Brain Adaptability to Environments: A Machine Learning Study

Explore the machine learning study about the research on brain adaptability to environments

Synapses are the connections that enable nerve cells in the deep brain to communicate with one another. Johns Hopkins University researchers have developed a method that employs artificial intelligence and ML to visualize and track changes in synapses' strength in real animals. The method, detailed in Nature Methods, might help researchers better understand how learning, aging, injury, and illness affect these connections in human brain

Dwight Bergles, Ph.D., compares learning about how an orchestra performs to observing individual performers over time. He holds the Diana Sylvestre and Charles Homcy Professorship in the Solomon H. Snyder Department of Neuroscience at the Johns Hopkins University (JHU) School of Medicine. According to him, the synapses in the brains of living animals are treated in this unique way.

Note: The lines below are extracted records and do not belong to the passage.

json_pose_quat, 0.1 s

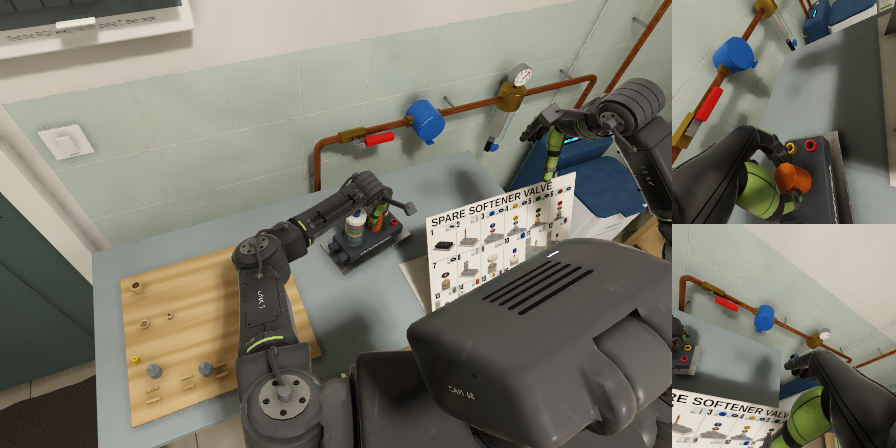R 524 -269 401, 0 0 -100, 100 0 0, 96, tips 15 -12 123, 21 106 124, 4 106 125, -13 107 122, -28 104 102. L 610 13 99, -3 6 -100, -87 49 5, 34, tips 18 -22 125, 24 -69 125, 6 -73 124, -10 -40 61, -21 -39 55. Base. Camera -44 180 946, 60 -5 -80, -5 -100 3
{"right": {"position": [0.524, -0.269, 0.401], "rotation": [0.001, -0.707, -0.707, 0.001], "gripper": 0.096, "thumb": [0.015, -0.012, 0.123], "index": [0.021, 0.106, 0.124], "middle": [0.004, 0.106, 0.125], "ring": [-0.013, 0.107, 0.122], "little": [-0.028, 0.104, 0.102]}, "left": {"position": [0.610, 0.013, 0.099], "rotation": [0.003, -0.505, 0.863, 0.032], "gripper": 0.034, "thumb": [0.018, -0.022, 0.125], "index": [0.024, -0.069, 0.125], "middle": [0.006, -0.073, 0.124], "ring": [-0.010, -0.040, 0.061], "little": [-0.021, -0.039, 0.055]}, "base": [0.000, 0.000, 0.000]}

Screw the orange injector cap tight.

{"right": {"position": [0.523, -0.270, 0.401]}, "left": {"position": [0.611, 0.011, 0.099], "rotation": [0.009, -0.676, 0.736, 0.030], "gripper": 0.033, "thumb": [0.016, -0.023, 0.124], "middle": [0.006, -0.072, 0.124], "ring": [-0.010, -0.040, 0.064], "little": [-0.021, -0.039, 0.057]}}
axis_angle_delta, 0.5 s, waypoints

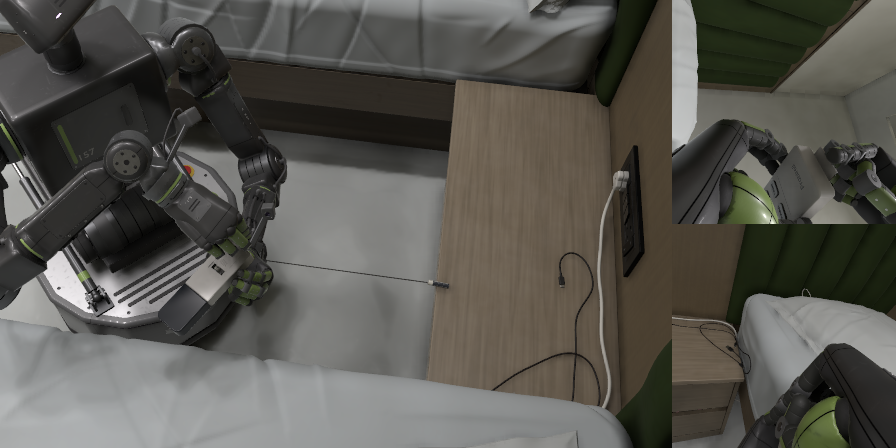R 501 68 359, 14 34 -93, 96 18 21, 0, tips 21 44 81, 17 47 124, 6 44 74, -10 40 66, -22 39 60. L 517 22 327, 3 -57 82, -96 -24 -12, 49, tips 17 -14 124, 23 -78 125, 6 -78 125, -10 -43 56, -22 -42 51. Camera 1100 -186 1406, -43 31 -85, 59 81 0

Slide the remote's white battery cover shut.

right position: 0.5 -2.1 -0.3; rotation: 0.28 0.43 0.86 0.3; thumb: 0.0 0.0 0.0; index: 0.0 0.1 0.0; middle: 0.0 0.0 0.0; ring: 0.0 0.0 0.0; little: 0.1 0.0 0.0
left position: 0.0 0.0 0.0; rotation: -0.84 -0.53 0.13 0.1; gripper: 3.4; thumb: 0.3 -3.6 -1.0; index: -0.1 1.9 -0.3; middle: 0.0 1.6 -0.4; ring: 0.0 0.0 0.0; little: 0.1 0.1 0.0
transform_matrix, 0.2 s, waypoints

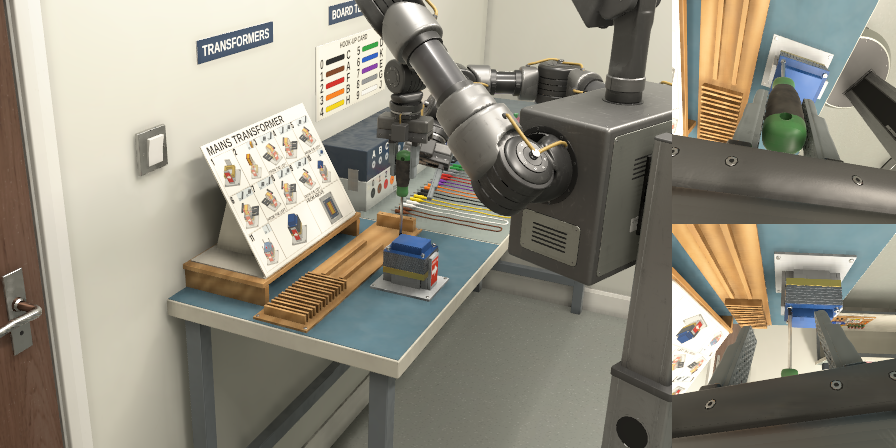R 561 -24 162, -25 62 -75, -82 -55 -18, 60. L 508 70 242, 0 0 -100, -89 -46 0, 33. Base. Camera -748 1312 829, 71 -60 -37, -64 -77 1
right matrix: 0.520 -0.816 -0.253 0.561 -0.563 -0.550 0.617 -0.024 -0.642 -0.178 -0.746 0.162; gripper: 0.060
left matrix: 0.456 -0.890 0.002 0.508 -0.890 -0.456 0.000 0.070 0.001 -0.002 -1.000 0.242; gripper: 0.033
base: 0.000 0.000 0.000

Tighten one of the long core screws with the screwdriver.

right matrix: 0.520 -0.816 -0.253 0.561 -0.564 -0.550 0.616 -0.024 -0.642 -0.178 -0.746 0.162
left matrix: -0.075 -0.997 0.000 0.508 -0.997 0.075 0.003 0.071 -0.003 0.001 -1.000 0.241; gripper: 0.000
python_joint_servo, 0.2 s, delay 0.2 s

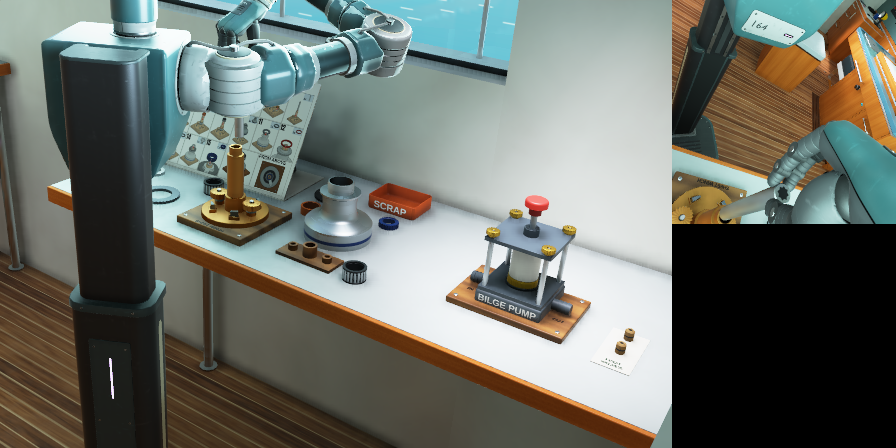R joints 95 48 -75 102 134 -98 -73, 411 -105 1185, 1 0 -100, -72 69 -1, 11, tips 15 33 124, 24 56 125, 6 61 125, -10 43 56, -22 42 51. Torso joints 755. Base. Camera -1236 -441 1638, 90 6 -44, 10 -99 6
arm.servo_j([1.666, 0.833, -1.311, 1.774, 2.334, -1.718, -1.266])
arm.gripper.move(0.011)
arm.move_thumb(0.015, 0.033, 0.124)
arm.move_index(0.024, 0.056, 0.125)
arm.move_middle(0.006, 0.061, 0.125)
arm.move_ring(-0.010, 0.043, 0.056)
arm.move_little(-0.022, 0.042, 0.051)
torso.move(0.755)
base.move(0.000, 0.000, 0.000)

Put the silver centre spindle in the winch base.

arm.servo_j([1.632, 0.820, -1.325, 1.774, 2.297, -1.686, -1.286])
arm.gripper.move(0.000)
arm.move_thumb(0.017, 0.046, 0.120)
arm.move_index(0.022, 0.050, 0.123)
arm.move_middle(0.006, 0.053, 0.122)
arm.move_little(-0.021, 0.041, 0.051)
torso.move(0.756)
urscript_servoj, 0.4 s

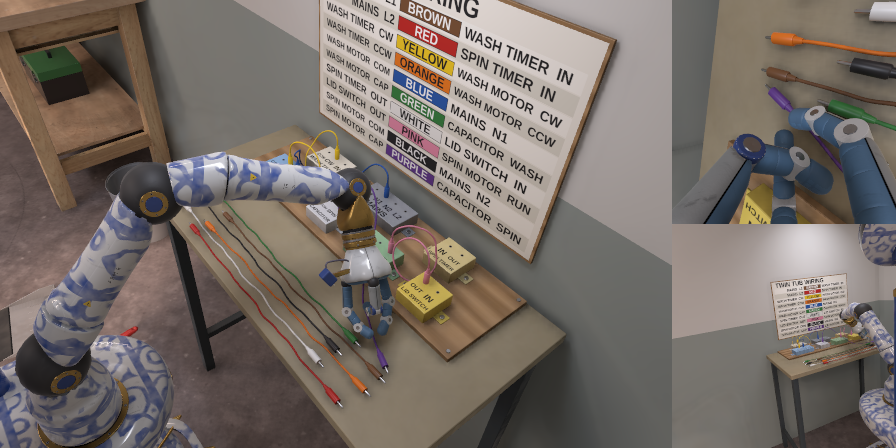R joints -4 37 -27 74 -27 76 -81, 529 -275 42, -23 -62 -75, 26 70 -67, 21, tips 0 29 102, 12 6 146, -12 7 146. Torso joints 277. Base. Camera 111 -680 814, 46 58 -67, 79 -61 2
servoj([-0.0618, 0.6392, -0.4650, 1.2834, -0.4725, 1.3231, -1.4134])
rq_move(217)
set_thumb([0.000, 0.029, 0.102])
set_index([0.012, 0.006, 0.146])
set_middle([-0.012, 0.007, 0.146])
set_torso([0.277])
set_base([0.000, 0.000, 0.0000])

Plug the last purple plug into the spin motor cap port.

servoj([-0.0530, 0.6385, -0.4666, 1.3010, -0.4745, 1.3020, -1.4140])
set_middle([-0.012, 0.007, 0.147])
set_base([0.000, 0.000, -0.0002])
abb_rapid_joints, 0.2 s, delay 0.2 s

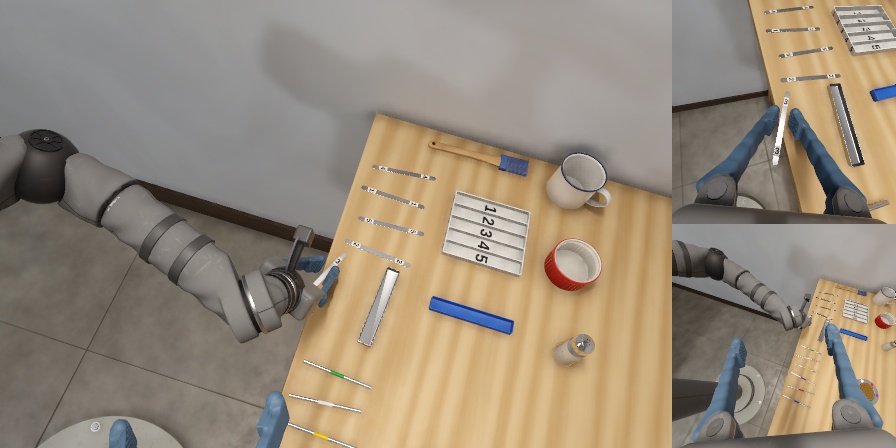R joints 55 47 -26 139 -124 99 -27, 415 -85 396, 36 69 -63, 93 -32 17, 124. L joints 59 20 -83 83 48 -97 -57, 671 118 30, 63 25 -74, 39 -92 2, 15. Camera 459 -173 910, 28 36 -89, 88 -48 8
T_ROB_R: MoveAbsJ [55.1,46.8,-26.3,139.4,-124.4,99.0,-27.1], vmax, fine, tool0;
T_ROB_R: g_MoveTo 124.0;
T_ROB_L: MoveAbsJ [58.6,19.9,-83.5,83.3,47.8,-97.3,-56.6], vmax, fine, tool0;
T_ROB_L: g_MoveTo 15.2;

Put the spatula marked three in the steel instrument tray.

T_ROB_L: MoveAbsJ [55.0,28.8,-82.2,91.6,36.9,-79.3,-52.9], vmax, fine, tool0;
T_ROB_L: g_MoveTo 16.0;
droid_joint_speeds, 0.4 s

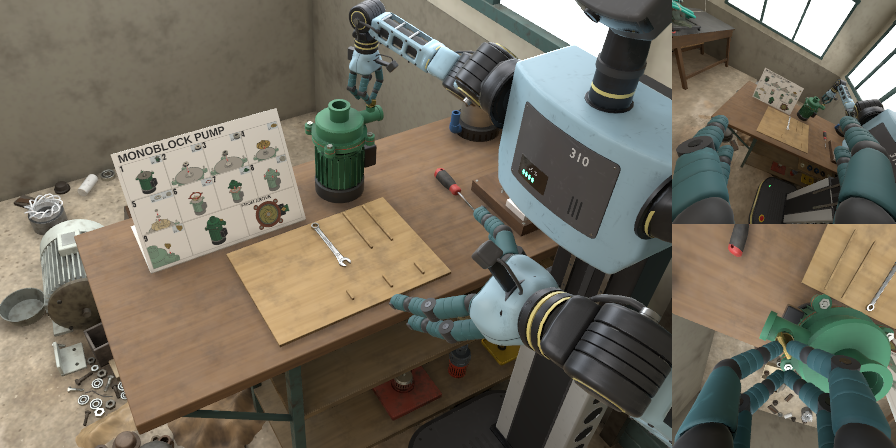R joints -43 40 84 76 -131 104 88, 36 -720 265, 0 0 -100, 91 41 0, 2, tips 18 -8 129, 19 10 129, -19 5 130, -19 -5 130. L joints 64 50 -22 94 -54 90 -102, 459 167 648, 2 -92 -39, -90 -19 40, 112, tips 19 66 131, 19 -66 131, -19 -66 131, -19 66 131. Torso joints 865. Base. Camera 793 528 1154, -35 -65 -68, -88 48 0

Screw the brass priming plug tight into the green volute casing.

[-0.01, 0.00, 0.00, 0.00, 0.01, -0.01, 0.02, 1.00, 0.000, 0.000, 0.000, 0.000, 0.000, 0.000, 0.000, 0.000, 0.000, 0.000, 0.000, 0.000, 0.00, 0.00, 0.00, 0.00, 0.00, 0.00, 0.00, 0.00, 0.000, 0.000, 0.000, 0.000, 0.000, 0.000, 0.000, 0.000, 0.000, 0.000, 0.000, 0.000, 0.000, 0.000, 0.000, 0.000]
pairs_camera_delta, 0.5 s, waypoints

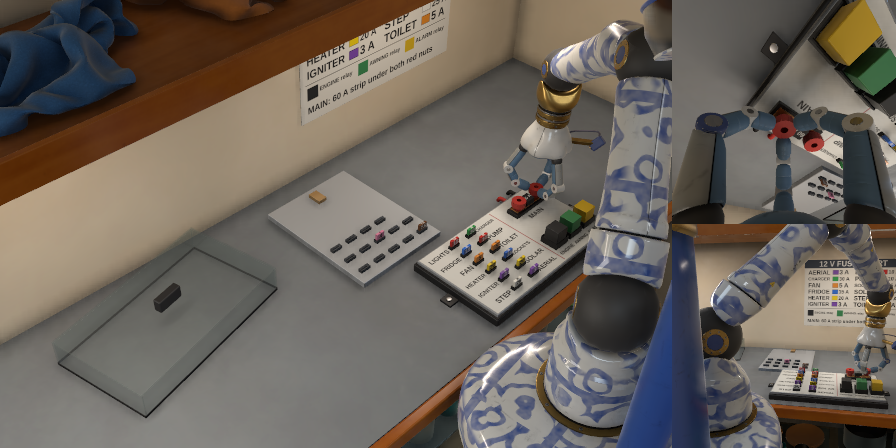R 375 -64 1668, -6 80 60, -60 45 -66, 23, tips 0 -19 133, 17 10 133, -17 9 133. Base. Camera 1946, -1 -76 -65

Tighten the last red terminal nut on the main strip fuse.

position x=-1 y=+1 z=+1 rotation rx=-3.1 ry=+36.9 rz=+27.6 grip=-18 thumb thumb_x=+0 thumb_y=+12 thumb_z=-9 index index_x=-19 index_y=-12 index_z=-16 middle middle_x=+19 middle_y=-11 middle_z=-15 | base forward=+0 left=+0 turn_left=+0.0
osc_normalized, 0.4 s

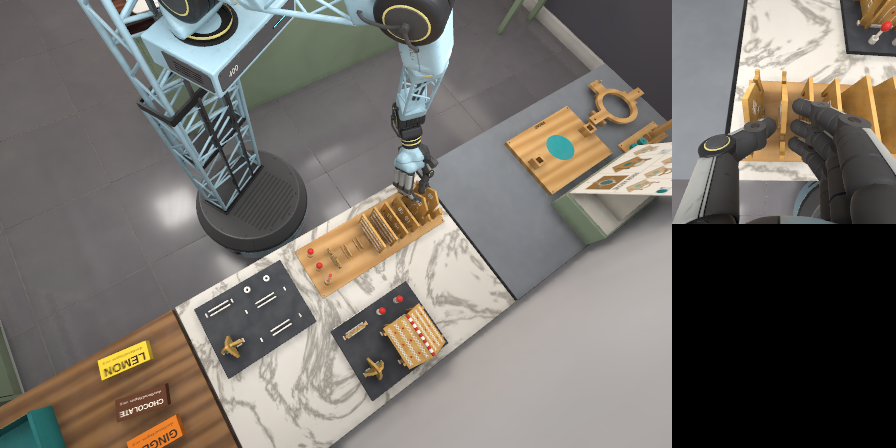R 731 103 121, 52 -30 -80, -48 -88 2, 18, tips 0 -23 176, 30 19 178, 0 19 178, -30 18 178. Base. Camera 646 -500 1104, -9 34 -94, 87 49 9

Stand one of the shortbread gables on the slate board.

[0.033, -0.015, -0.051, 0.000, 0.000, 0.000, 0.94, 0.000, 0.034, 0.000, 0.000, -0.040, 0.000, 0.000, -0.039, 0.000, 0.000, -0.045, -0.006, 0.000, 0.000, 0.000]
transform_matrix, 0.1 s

The study's co-authors included Richard Huganir, Ph.D., a Bloomberg Distinguished Professor at Johns Hopkins University and the head of the Solomon H. Snyder Department of Neuroscience, as well as Adam Charles, Ph.D., M.E., and Jeremias Sulam, Ph.D., all assistant professors in the department of biomedical engineering. The Kavli Neuroscience Discovery Institute at Johns Hopkins University houses all four researchers.

Synaptic junctions, or "junctions," are where nerve cells exchange chemical messengers to transmit information. According to the authors, acquiring new abilities and being exposed to new settings are only two examples of how varied life events may alter synapses in the brain, either increasing or weakening the connections that allow for learning and memory. Although it is difficult, understanding how these little changes occur across the trillions of synapses in our brains is essential to understanding how the brain functions normally and how sickness affects it.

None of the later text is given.